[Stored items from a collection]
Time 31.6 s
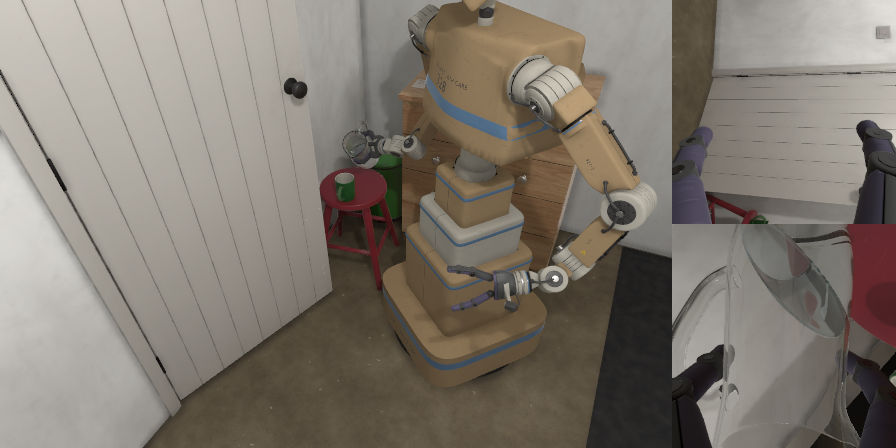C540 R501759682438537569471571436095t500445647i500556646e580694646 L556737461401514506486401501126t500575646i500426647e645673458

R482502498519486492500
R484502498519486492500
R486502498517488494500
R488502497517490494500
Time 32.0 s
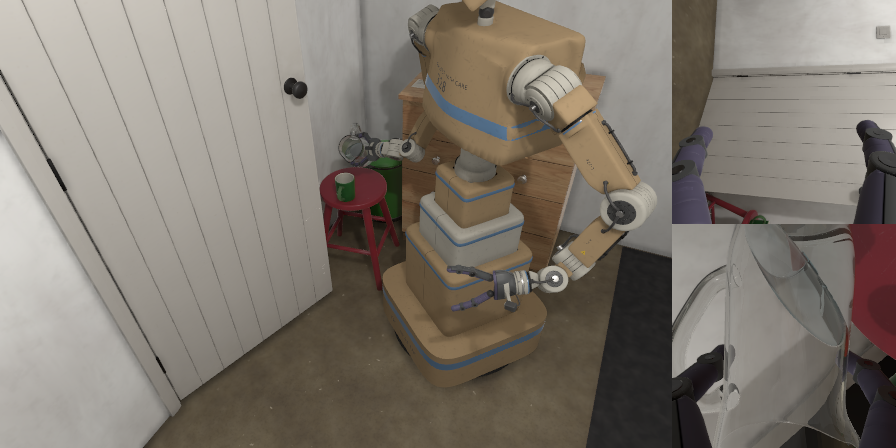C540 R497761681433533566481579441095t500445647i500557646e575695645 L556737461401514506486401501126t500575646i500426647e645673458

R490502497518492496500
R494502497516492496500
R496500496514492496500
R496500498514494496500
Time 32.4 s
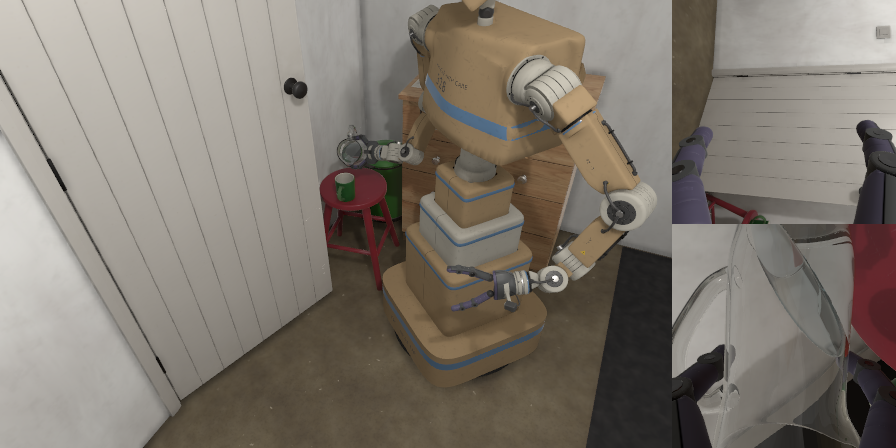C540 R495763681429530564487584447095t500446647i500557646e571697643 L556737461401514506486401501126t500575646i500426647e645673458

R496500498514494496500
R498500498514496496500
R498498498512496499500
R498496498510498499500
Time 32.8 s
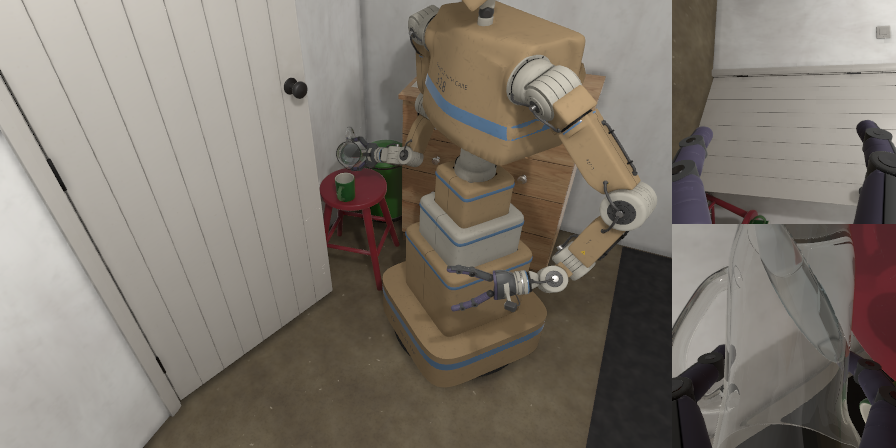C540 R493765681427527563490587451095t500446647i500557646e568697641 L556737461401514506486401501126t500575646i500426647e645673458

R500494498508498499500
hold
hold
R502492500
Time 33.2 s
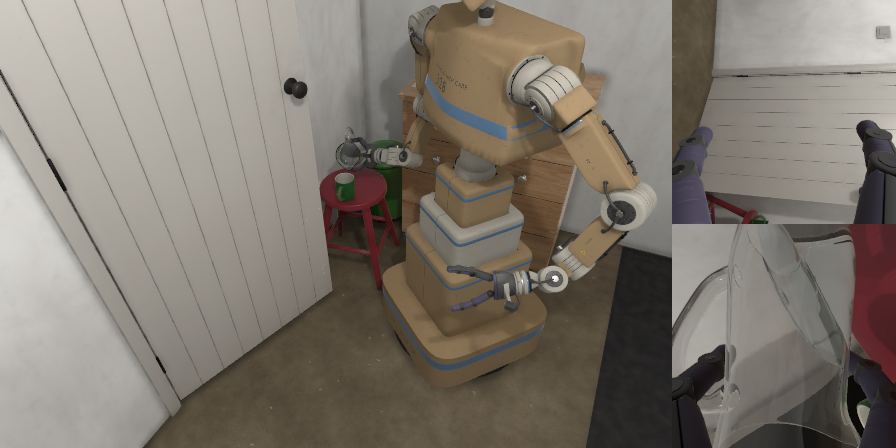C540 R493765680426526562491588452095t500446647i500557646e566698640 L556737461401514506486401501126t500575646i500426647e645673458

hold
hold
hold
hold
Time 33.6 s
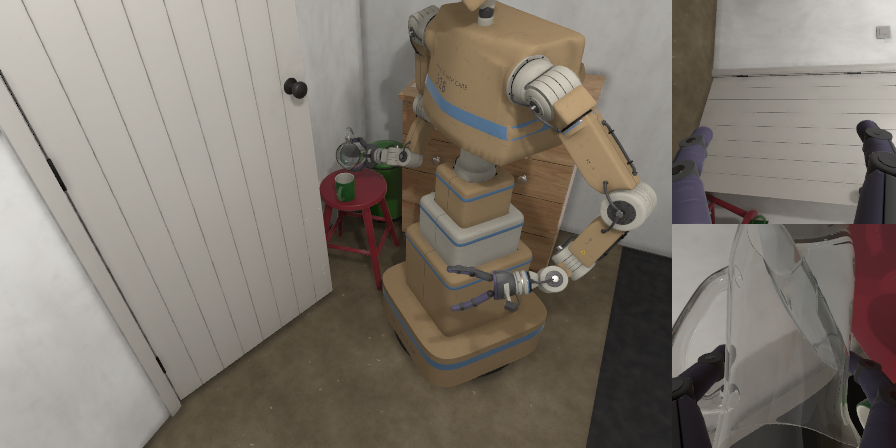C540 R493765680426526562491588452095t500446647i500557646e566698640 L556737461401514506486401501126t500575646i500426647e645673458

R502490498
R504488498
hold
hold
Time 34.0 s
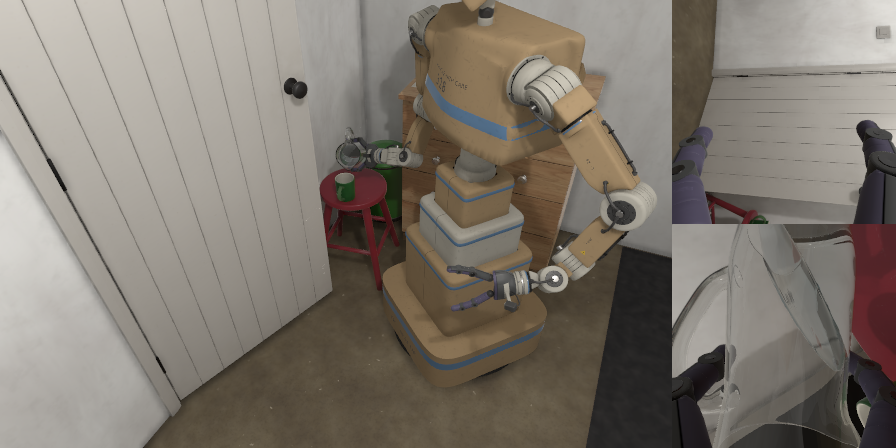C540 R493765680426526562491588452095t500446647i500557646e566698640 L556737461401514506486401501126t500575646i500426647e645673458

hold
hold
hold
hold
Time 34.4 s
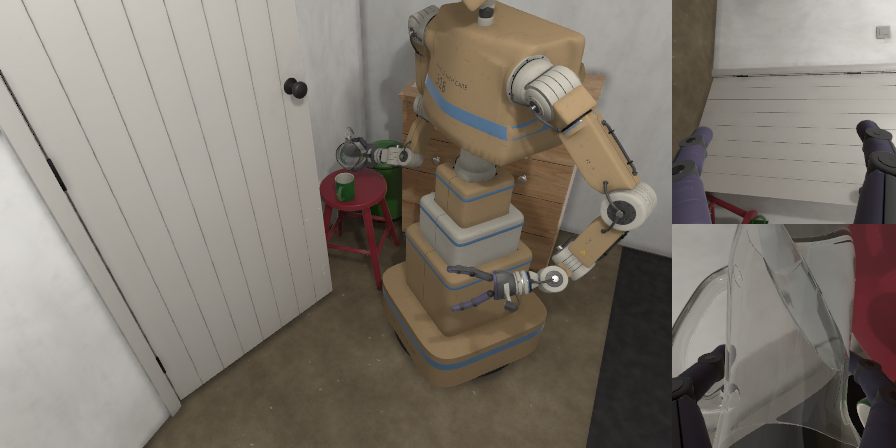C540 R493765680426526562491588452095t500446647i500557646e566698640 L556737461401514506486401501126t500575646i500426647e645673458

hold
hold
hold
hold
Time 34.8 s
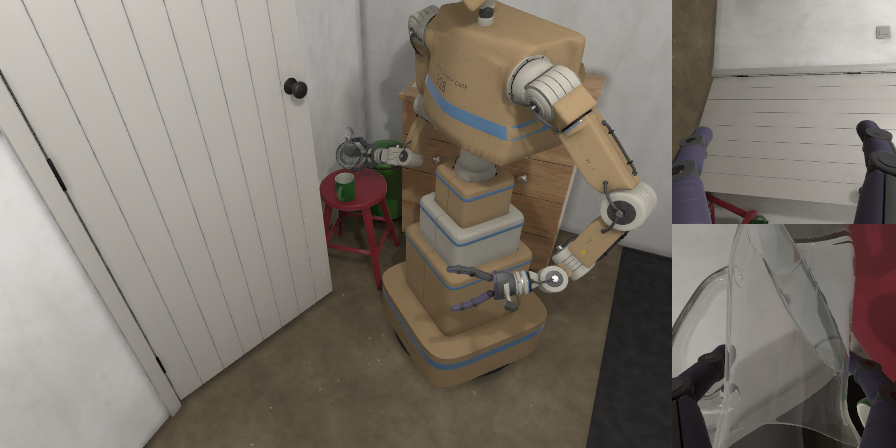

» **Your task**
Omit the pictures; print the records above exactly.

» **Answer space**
Time 31.6 s
C540 R501759682438537569471571436095t500445647i500556646e580694646 L556737461401514506486401501126t500575646i500426647e645673458

R482502498519486492500
R484502498519486492500
R486502498517488494500
R488502497517490494500
Time 32.0 s
C540 R497761681433533566481579441095t500445647i500557646e575695645 L556737461401514506486401501126t500575646i500426647e645673458

R490502497518492496500
R494502497516492496500
R496500496514492496500
R496500498514494496500
Time 32.4 s
C540 R495763681429530564487584447095t500446647i500557646e571697643 L556737461401514506486401501126t500575646i500426647e645673458

R496500498514494496500
R498500498514496496500
R498498498512496499500
R498496498510498499500
Time 32.8 s
C540 R493765681427527563490587451095t500446647i500557646e568697641 L556737461401514506486401501126t500575646i500426647e645673458

R500494498508498499500
hold
hold
R502492500
Time 33.2 s
C540 R493765680426526562491588452095t500446647i500557646e566698640 L556737461401514506486401501126t500575646i500426647e645673458

hold
hold
hold
hold
Time 33.6 s
C540 R493765680426526562491588452095t500446647i500557646e566698640 L556737461401514506486401501126t500575646i500426647e645673458

R502490498
R504488498
hold
hold
Time 34.0 s
C540 R493765680426526562491588452095t500446647i500557646e566698640 L556737461401514506486401501126t500575646i500426647e645673458

hold
hold
hold
hold
Time 34.4 s
C540 R493765680426526562491588452095t500446647i500557646e566698640 L556737461401514506486401501126t500575646i500426647e645673458

hold
hold
hold
hold
Time 34.8 s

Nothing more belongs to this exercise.